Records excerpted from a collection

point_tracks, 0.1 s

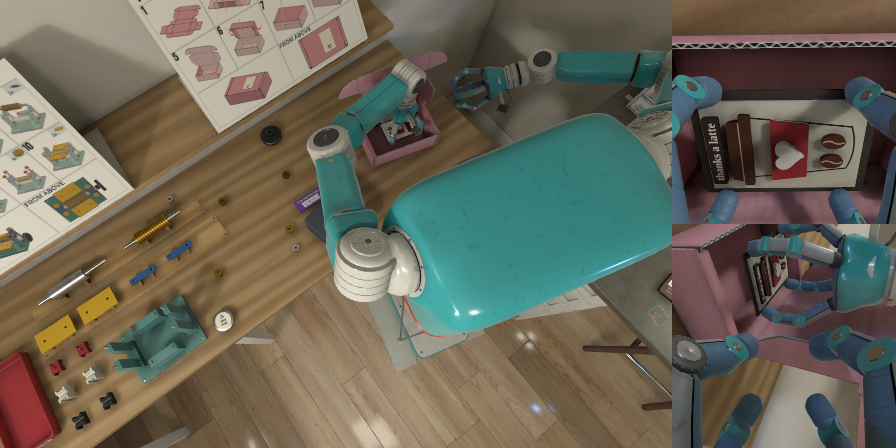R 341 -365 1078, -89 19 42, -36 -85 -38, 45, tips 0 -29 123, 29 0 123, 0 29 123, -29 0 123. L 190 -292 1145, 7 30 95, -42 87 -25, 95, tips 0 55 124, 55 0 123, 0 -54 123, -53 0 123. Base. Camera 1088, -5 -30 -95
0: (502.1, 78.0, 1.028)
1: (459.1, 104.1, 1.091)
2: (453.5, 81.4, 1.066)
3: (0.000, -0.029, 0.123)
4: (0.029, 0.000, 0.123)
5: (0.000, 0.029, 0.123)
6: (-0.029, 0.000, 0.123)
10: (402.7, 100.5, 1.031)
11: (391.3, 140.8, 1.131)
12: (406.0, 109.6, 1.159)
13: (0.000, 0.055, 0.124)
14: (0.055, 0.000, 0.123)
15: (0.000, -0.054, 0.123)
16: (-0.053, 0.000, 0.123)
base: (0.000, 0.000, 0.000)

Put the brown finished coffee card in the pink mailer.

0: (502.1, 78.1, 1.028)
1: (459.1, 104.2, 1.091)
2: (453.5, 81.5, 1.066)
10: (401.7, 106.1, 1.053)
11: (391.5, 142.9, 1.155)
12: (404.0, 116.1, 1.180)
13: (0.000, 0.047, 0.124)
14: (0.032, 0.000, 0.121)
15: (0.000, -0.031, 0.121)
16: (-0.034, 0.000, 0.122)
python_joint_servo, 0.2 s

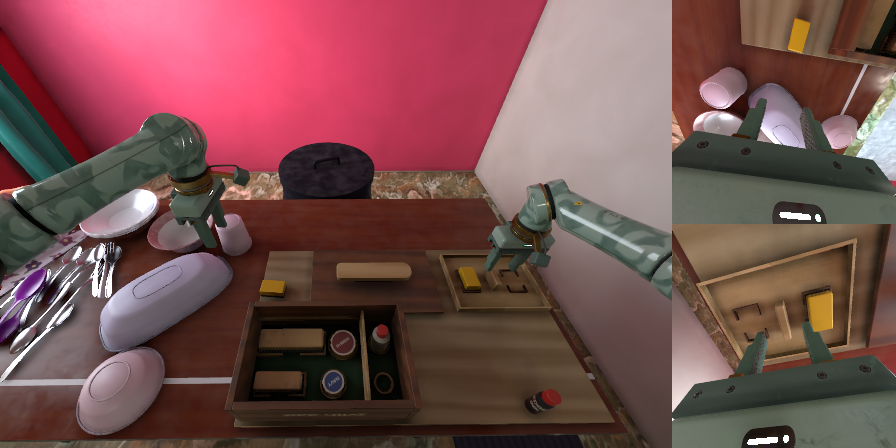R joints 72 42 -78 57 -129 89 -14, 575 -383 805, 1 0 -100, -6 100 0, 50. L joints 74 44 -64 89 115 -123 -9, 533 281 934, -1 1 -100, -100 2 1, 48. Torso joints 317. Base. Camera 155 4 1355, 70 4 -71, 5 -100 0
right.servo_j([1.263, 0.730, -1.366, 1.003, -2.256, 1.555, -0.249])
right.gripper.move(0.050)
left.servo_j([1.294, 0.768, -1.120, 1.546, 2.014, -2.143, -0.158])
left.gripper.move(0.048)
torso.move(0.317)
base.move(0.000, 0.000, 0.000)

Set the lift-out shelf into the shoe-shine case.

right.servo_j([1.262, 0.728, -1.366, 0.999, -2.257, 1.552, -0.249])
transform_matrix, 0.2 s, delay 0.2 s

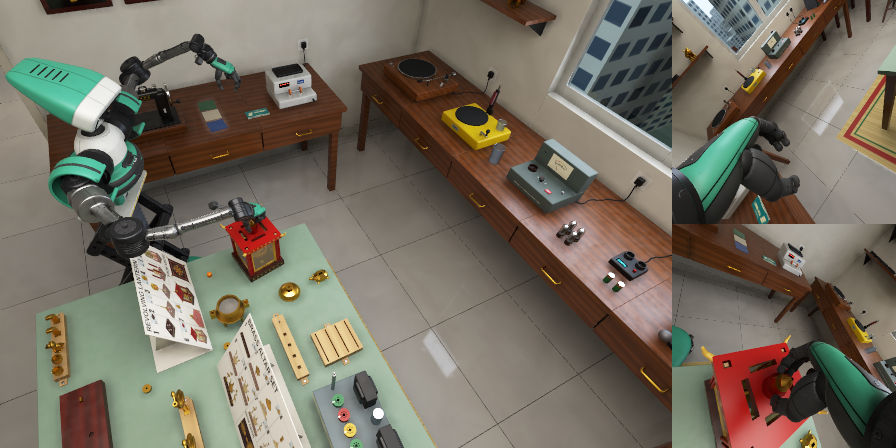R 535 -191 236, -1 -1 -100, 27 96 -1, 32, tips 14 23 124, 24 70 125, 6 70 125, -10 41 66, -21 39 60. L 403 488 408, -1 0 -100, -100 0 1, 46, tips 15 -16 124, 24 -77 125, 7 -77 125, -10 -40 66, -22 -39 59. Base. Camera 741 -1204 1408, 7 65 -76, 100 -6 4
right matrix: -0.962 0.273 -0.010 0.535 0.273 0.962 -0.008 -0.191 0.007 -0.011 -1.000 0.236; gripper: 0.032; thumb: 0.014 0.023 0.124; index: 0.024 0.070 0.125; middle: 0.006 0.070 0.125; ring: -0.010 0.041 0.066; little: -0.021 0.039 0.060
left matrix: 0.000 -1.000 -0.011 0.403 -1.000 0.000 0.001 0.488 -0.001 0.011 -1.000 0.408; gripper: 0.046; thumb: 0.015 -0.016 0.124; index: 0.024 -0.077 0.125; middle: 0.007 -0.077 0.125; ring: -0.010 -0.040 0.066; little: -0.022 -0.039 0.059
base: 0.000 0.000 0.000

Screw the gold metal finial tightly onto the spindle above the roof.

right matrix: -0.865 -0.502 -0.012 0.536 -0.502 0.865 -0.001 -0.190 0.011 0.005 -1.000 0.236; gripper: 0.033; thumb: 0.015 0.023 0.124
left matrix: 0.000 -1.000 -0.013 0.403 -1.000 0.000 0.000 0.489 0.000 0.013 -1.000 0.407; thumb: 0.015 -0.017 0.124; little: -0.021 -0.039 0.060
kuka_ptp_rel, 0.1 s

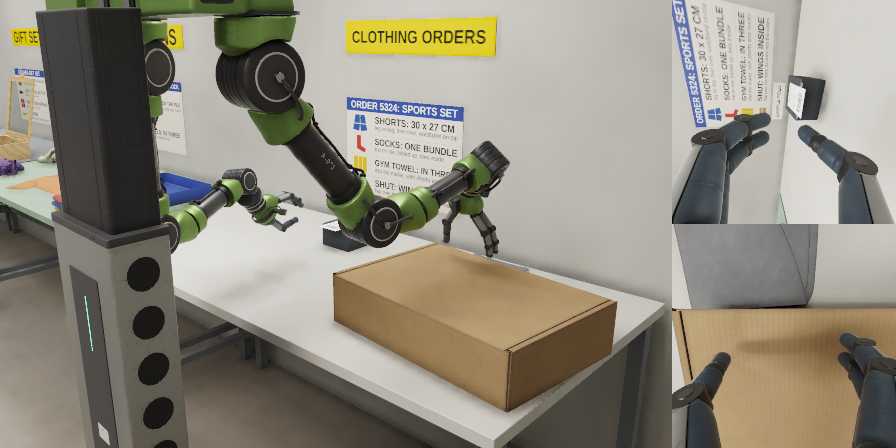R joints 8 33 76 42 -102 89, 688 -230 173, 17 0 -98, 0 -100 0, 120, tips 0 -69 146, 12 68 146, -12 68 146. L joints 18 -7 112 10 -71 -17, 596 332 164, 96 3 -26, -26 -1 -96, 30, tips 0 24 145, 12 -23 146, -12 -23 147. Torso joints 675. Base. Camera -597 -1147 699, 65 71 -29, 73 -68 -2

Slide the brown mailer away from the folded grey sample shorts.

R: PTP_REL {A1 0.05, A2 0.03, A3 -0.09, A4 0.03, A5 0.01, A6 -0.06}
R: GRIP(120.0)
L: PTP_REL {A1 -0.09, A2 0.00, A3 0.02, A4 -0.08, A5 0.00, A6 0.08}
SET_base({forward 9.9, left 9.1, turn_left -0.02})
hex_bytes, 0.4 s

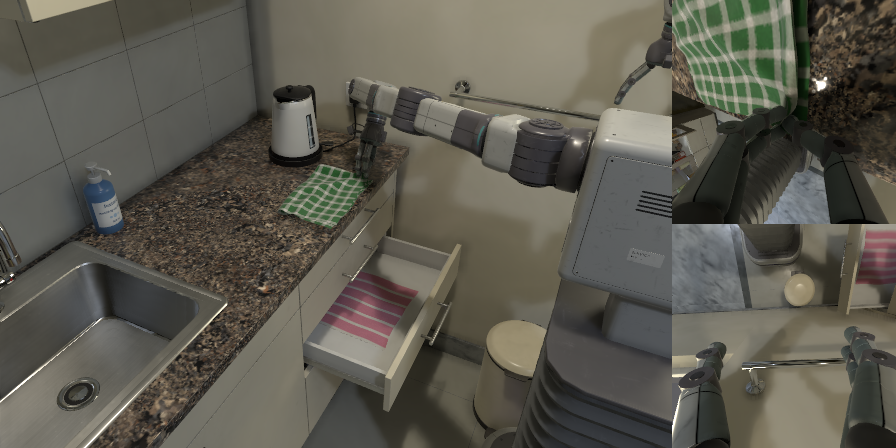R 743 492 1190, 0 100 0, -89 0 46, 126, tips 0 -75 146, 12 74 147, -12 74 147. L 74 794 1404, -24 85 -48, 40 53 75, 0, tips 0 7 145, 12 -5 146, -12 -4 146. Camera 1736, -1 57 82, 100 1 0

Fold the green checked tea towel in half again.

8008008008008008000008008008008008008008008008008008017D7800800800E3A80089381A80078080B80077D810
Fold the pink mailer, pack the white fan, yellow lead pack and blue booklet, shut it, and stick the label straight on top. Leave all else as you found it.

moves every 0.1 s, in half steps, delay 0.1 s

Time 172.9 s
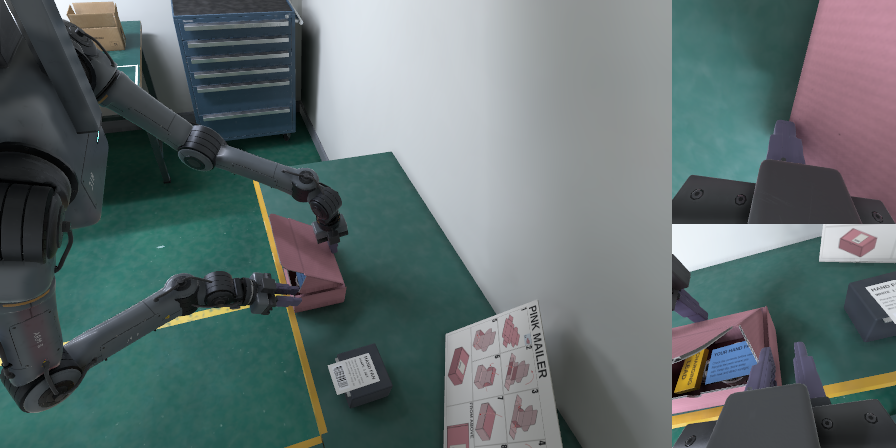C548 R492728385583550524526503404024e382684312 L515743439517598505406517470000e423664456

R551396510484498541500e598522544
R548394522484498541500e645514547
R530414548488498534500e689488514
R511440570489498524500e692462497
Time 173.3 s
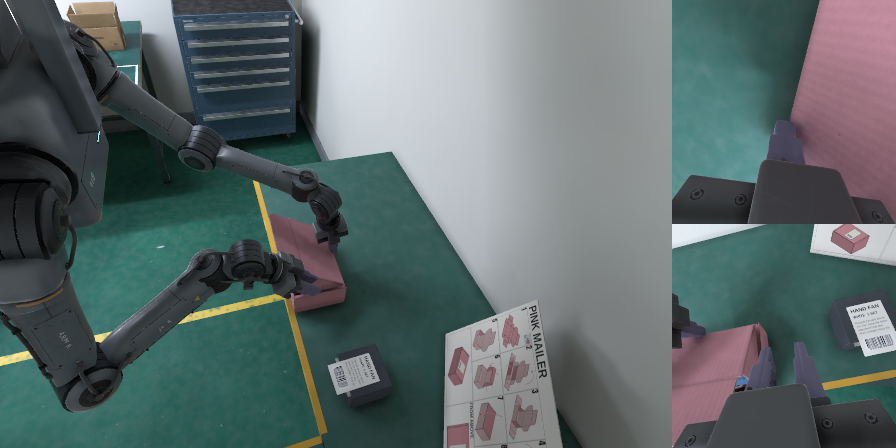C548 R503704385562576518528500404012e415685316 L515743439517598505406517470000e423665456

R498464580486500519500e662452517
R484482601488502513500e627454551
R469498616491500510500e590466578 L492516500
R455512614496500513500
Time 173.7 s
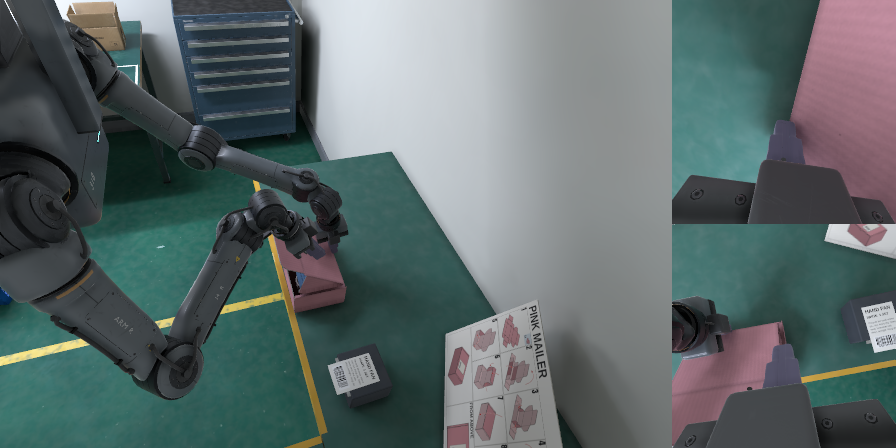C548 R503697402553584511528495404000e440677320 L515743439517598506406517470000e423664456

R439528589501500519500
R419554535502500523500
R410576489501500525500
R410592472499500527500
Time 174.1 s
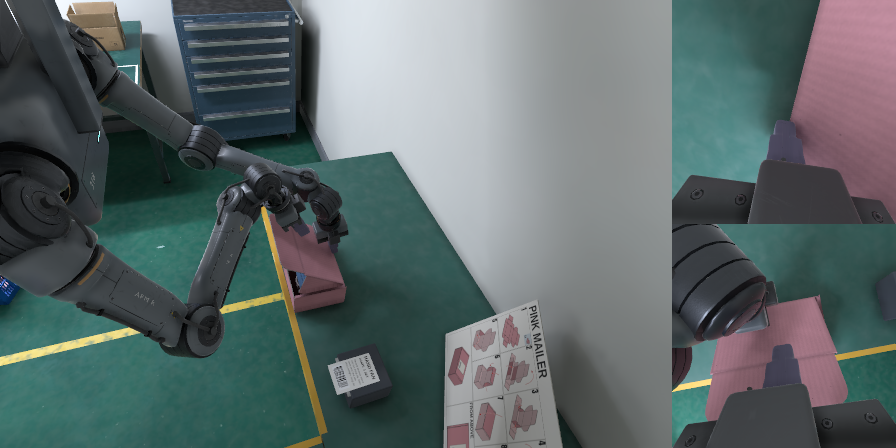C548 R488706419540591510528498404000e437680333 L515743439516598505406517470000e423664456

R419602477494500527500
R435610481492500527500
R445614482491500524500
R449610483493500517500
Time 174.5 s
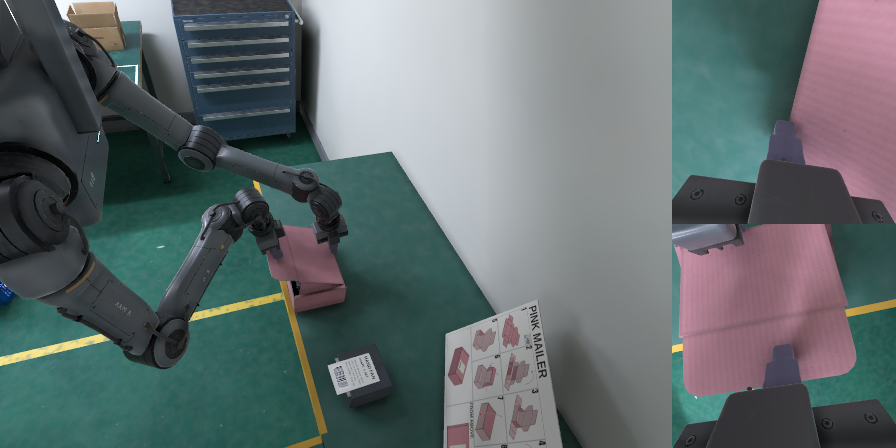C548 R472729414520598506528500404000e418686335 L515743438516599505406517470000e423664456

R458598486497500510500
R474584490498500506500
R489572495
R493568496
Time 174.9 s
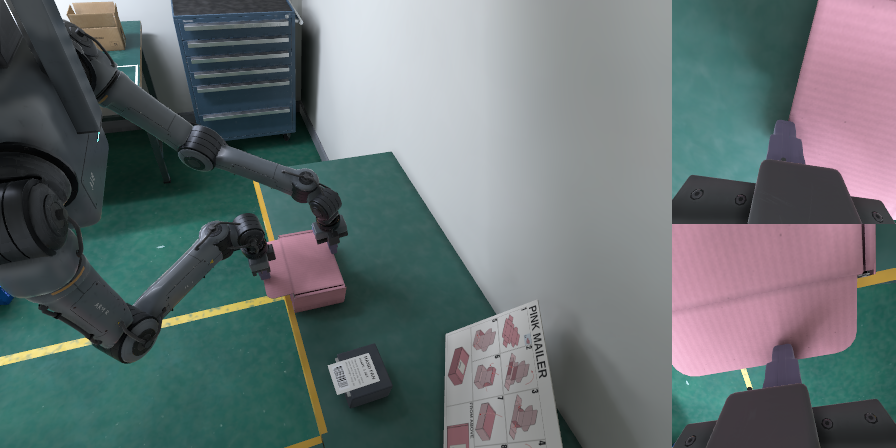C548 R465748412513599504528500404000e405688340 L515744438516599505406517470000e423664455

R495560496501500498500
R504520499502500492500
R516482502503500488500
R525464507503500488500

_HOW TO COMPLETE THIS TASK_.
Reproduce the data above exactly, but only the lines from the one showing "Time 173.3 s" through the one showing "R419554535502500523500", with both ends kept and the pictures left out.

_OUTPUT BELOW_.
Time 173.3 s
C548 R503704385562576518528500404012e415685316 L515743439517598505406517470000e423665456

R498464580486500519500e662452517
R484482601488502513500e627454551
R469498616491500510500e590466578 L492516500
R455512614496500513500
Time 173.7 s
C548 R503697402553584511528495404000e440677320 L515743439517598506406517470000e423664456

R439528589501500519500
R419554535502500523500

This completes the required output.